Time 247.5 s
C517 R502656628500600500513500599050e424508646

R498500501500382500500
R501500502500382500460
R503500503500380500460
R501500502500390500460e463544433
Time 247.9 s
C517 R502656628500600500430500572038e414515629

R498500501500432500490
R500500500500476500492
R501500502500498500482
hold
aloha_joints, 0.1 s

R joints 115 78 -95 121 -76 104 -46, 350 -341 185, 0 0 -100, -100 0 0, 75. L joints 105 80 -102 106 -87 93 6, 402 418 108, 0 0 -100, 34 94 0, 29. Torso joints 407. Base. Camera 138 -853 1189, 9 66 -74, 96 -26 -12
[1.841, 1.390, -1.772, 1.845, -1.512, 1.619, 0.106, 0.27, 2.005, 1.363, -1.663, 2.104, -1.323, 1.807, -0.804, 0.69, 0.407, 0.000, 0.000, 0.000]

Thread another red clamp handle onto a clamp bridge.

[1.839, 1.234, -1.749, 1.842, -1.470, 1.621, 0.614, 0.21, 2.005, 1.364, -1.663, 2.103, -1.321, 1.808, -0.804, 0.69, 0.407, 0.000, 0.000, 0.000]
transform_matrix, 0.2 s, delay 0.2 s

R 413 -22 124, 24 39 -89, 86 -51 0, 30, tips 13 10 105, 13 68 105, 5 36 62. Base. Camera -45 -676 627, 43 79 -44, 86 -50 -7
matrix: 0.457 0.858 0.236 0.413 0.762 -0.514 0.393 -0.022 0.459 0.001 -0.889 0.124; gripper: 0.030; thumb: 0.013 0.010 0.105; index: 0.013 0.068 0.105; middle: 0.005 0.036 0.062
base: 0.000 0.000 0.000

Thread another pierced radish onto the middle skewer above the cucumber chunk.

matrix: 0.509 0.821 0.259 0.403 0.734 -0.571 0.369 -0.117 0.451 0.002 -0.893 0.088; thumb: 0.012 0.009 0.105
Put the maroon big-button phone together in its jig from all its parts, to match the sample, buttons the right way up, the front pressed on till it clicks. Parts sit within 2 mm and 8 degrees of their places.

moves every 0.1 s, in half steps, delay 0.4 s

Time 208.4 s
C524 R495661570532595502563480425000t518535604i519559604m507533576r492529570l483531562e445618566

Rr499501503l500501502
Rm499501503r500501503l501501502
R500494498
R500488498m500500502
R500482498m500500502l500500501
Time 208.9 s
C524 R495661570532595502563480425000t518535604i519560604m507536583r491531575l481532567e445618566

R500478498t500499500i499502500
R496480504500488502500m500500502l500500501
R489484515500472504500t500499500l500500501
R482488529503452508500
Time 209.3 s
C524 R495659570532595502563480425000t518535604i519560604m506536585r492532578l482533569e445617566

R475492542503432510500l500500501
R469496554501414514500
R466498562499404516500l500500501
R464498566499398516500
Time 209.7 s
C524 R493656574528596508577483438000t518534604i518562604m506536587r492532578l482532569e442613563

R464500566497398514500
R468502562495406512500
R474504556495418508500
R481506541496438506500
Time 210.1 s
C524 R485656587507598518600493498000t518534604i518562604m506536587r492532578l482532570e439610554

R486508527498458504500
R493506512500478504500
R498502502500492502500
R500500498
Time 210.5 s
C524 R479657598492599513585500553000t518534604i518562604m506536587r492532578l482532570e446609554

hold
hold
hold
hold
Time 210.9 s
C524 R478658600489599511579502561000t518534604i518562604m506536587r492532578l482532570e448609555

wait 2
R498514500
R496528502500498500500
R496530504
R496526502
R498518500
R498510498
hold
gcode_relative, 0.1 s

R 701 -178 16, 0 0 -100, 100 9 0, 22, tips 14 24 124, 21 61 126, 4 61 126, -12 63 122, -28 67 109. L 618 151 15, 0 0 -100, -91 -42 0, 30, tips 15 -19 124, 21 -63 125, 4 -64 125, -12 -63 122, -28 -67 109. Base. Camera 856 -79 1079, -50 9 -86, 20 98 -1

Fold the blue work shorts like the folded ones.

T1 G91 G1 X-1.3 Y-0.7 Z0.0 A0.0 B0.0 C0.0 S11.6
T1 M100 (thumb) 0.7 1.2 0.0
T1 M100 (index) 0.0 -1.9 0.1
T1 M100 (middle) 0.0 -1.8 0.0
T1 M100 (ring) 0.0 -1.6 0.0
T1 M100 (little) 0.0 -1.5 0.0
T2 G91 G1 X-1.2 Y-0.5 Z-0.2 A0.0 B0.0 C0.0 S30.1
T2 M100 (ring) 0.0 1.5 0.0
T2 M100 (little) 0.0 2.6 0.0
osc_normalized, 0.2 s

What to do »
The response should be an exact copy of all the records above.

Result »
Time 247.5 s
C517 R502656628500600500513500599050e424508646

R498500501500382500500
R501500502500382500460
R503500503500380500460
R501500502500390500460e463544433
Time 247.9 s
C517 R502656628500600500430500572038e414515629

R498500501500432500490
R500500500500476500492
R501500502500498500482
hold
aloha_joints, 0.1 s

R joints 115 78 -95 121 -76 104 -46, 350 -341 185, 0 0 -100, -100 0 0, 75. L joints 105 80 -102 106 -87 93 6, 402 418 108, 0 0 -100, 34 94 0, 29. Torso joints 407. Base. Camera 138 -853 1189, 9 66 -74, 96 -26 -12
[1.841, 1.390, -1.772, 1.845, -1.512, 1.619, 0.106, 0.27, 2.005, 1.363, -1.663, 2.104, -1.323, 1.807, -0.804, 0.69, 0.407, 0.000, 0.000, 0.000]

Thread another red clamp handle onto a clamp bridge.

[1.839, 1.234, -1.749, 1.842, -1.470, 1.621, 0.614, 0.21, 2.005, 1.364, -1.663, 2.103, -1.321, 1.808, -0.804, 0.69, 0.407, 0.000, 0.000, 0.000]
transform_matrix, 0.2 s, delay 0.2 s

R 413 -22 124, 24 39 -89, 86 -51 0, 30, tips 13 10 105, 13 68 105, 5 36 62. Base. Camera -45 -676 627, 43 79 -44, 86 -50 -7
matrix: 0.457 0.858 0.236 0.413 0.762 -0.514 0.393 -0.022 0.459 0.001 -0.889 0.124; gripper: 0.030; thumb: 0.013 0.010 0.105; index: 0.013 0.068 0.105; middle: 0.005 0.036 0.062
base: 0.000 0.000 0.000

Thread another pierced radish onto the middle skewer above the cucumber chunk.

matrix: 0.509 0.821 0.259 0.403 0.734 -0.571 0.369 -0.117 0.451 0.002 -0.893 0.088; thumb: 0.012 0.009 0.105
Put the maroon big-button phone together in its jig from all its parts, to match the sample, buttons the right way up, the front pressed on till it clicks. Parts sit within 2 mm and 8 degrees of their places.

moves every 0.1 s, in half steps, delay 0.4 s

Time 208.4 s
C524 R495661570532595502563480425000t518535604i519559604m507533576r492529570l483531562e445618566

Rr499501503l500501502
Rm499501503r500501503l501501502
R500494498
R500488498m500500502
R500482498m500500502l500500501
Time 208.9 s
C524 R495661570532595502563480425000t518535604i519560604m507536583r491531575l481532567e445618566

R500478498t500499500i499502500
R496480504500488502500m500500502l500500501
R489484515500472504500t500499500l500500501
R482488529503452508500
Time 209.3 s
C524 R495659570532595502563480425000t518535604i519560604m506536585r492532578l482533569e445617566

R475492542503432510500l500500501
R469496554501414514500
R466498562499404516500l500500501
R464498566499398516500
Time 209.7 s
C524 R493656574528596508577483438000t518534604i518562604m506536587r492532578l482532569e442613563

R464500566497398514500
R468502562495406512500
R474504556495418508500
R481506541496438506500
Time 210.1 s
C524 R485656587507598518600493498000t518534604i518562604m506536587r492532578l482532570e439610554

R486508527498458504500
R493506512500478504500
R498502502500492502500
R500500498
Time 210.5 s
C524 R479657598492599513585500553000t518534604i518562604m506536587r492532578l482532570e446609554

hold
hold
hold
hold
Time 210.9 s
C524 R478658600489599511579502561000t518534604i518562604m506536587r492532578l482532570e448609555

wait 2
R498514500
R496528502500498500500
R496530504
R496526502
R498518500
R498510498
hold
gcode_relative, 0.1 s

R 701 -178 16, 0 0 -100, 100 9 0, 22, tips 14 24 124, 21 61 126, 4 61 126, -12 63 122, -28 67 109. L 618 151 15, 0 0 -100, -91 -42 0, 30, tips 15 -19 124, 21 -63 125, 4 -64 125, -12 -63 122, -28 -67 109. Base. Camera 856 -79 1079, -50 9 -86, 20 98 -1

Fold the blue work shorts like the folded ones.

T1 G91 G1 X-1.3 Y-0.7 Z0.0 A0.0 B0.0 C0.0 S11.6
T1 M100 (thumb) 0.7 1.2 0.0
T1 M100 (index) 0.0 -1.9 0.1
T1 M100 (middle) 0.0 -1.8 0.0
T1 M100 (ring) 0.0 -1.6 0.0
T1 M100 (little) 0.0 -1.5 0.0
T2 G91 G1 X-1.2 Y-0.5 Z-0.2 A0.0 B0.0 C0.0 S30.1
T2 M100 (ring) 0.0 1.5 0.0
T2 M100 (little) 0.0 2.6 0.0
osc_normalized, 0.2 s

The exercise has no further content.